Review on June 5, 2013 of the "Provider Certification of Informed Consent, dated 7/10/2012", for Patient 20, indicated under "For the following surgical, diagnostic or therapeutic procedure(s): Robotic partial left nephrectomy (partial removal of kidney using robotic assistant)." There was no other information written in this section. Also, "I, the undersigned physician, hereby certify that I have discussed the procedure described above with this patient...including...A description of attendant discomfort, complications, or risks to the patient that may occur. A description of particular discomfort, risks or complications, and their management and prevention.."

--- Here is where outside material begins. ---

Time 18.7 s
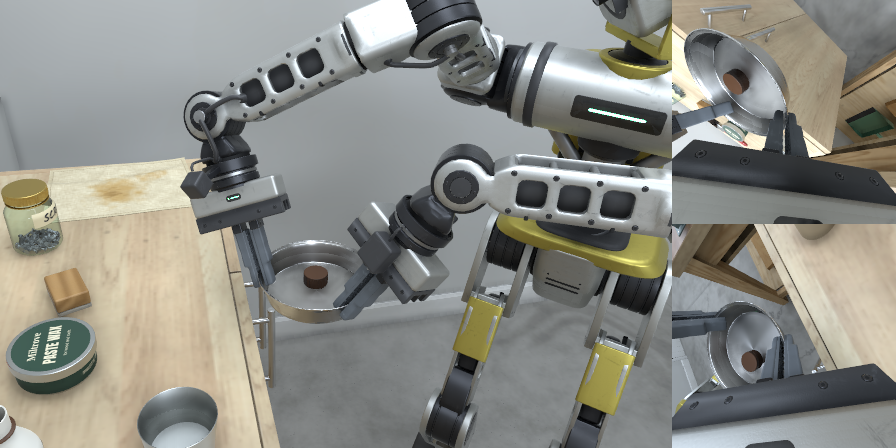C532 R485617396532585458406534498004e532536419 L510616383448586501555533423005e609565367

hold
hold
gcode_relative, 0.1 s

During an interview on June 6, 2013 at 11:25 AM with MD 2, he was asked about the brief surgical consent documented in Patient 20's chart. He stated that in the catheterization lab department, all of the possible procedures (example: the need to change from small holes in the abdomen to a larger vertical incision) must be put on the consent form. Also, he added that the form must be complete before the patient can be brought to the procedure table. When asked what he expected, he answered that he "expected a complete consent." He also acknowledged that the consent for Patient 20 was not complete.

During an interview on June 6, 2013 at 11:45 AM with MD 6, when he was asked about the brief consent form in Patient 20's chart, he agreed that the "consent should be more complete, and I will make sure that consents are more complete in the future."